Figure 4. Higher cell proliferation in intact spinal cord but lower increase in cell proliferation after SCI in MRL/MpJ mice.

a, b, Immunohistochemical staining for BrdU (arrowheads) on cross sections at the mid-thoracic level of intact spinal cord in C57BL/6 (a) and MRL/MpJ (b) mice 24 h after the last of 6 daily BrdU injections. c, Graphs show the amount of BrdU-labeled nuclei per mm³ in the intact spinal cord at the thoracic level 24 h and 4 weeks after the last BrdU injection. MRL/MpJ mice showed a 1.5× higher level of cell proliferation than C57BL/6. Cell survival was assessed at 4 weeks and there was no significant difference between the two strains. d, Number of BrdU-labeled nuclei per mm³ in the injured spinal cord 1, 54 and 109 dpi. BrdU was injected after injury and for the 6 following days. MRL/MpJ spinal cord showed less cell proliferation at 1 and 54 dpi. e, f, Sagittal sections of the lesion epicenter at 54 dpi stained for BrdU in C57BL/6 (e) and MRL/MpJ (f) mice. Asterisks denote significant difference between MRL/MpJ and C57BL/6, P<0.05 (Student's t-test). Scale bar, 260 µm.

Figure 5. Reduced astrocytic differentiation in MRL/MpJ injured spinal cord.

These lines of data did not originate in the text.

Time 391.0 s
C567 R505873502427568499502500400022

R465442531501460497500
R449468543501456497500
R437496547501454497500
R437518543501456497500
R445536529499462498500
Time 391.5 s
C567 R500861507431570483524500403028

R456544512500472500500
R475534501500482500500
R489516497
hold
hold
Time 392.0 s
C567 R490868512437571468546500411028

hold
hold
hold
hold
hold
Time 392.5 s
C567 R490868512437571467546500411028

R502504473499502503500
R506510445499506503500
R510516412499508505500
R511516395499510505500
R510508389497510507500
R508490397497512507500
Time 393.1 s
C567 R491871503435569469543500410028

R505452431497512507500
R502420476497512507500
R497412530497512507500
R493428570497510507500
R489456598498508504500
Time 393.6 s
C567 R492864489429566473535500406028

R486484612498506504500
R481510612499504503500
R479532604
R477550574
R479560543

Sagittal sections of the lesion epicenter at 54 dpi (a–l) and 109 dpi (m–r) labeled for BrdU (green) and lineage markers (red): GFAP (a–f), NG2 (g–l), OX-42 (m–r) in C57BL/6 (a–c, g–i, m–o) and MRL/MpJ (d–f, j–l, p–r) mice. Higher magnifications of cells marked by the arrowheads are shown in boxed inserts. s–v, Graphs represent the quantification of BrdU-labeled cells stained for a specific marker at 54 dpi (s, u) and 109 dpi (t, v) shown as percentage of all BrdU-labeled cells (s, t) and as absolute number of co-stained BrdU-labeled nuclei per mm³ (u, v). At 54 dpi, C57BL/6 mice showed more NG2/BrdU- and GFAP/BrdU-positive cells than MRL/MpJ mice. At 109 dpi, C57BL/6 mice had still more GFAP/BrdU-expressing cells than MRL/MpJ mice; however, OX-42/BrdU-positive cells were only found in MRL/MpJ spinal cord (2.7±0.9%). Asterisks denote significant difference between MRL/MpJ and C57BL/6, P<0.05 (Student's t-test). Scale bar, 100 µm (a–i); 50 µm (p–r); 50 µm for boxed area (a–i); 25 µm for boxed area (p–r).

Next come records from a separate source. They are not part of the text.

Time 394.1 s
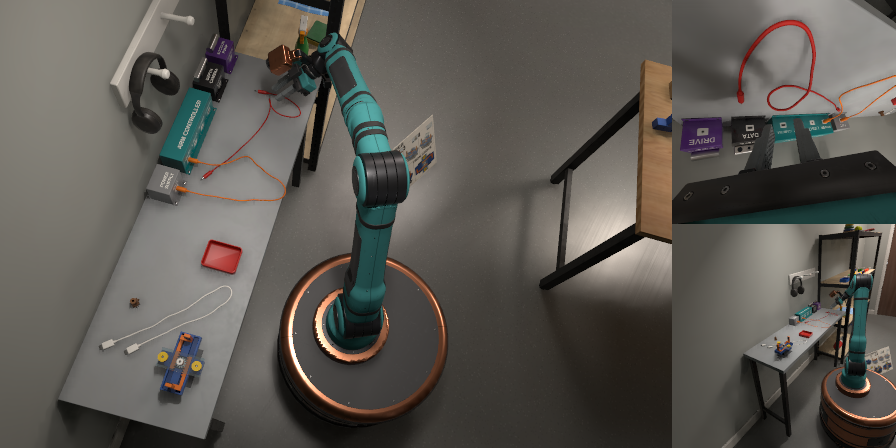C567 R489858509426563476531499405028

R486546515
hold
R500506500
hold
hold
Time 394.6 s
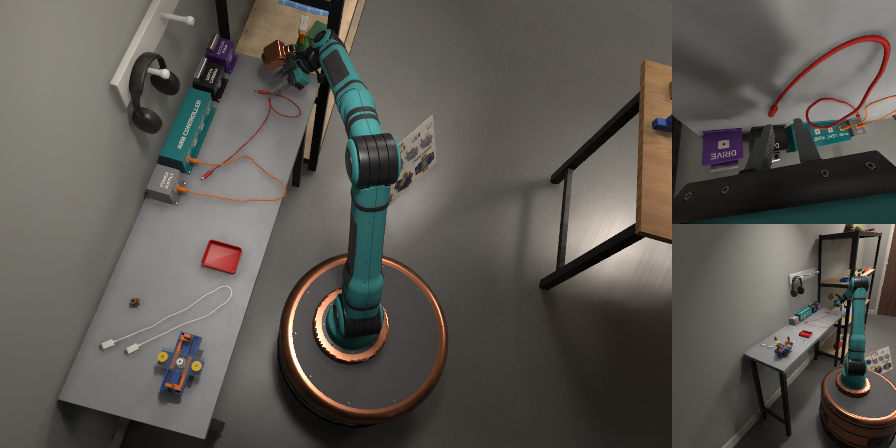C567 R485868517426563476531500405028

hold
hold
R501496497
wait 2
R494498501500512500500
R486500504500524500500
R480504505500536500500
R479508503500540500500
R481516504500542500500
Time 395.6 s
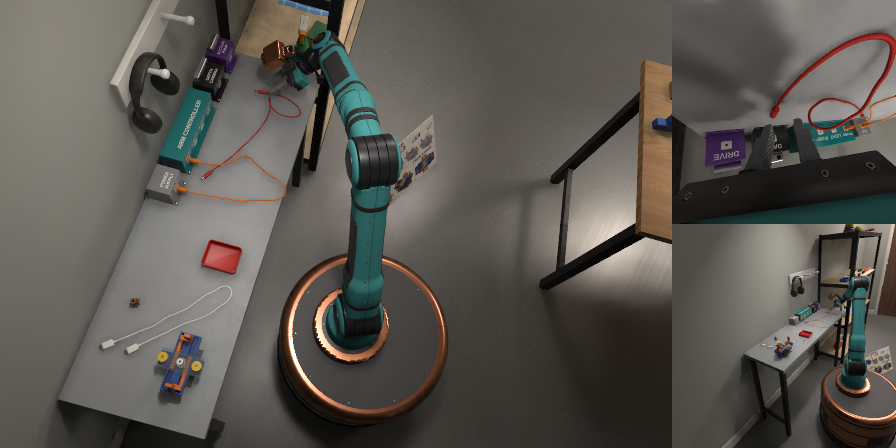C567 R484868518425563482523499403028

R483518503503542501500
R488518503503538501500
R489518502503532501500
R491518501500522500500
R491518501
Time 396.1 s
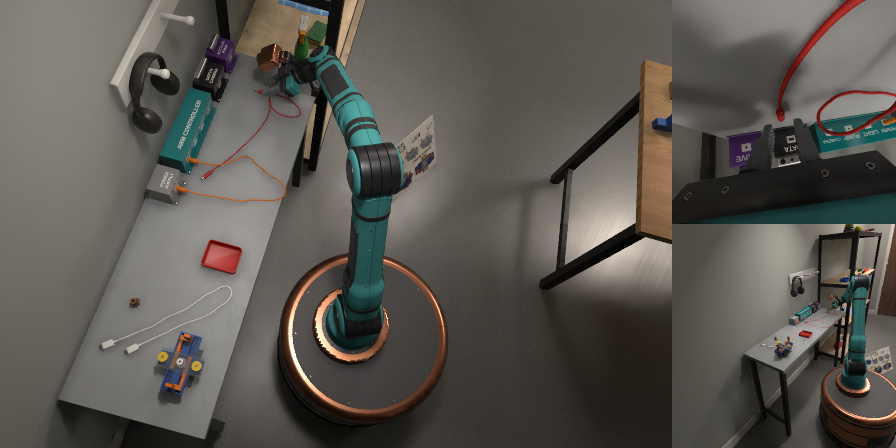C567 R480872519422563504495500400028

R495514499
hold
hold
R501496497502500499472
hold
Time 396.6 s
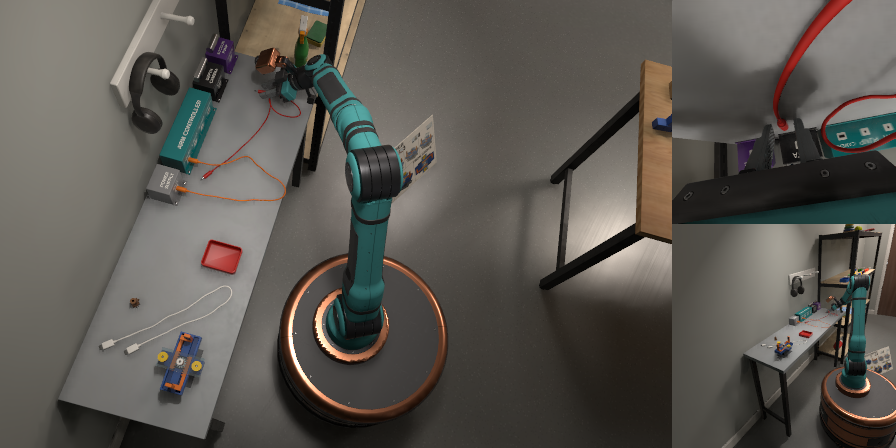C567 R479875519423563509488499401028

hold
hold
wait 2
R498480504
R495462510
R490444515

Figure 6. Gene expression profiling of the MRL/MpJ and C57BL/6 injured spinal cord.

a, Using loose criteria (dChip1.3 fold change>1.2 OR Drop method confidence = 50%), 1538 genes were found to be differentially expressed in C57BL/6 spinal cord 4 days after hemisection. Using strict criteria (dChip1.3 fold change>1.2 AND Drop method confidence = 95%), 745 differentially expressed genes were found in MRL/MpJ spinal cord 4 days after hemisection, and 272 of these genes were exclusive for the MRL/MpJ injured spinal cord. b, Classification by biological function of genes up-regulated exclusively in MRL/MpJ injured spinal cord. c, Classification by biological function of genes down-regulated exclusively in MRL/MpJ injured spinal cord.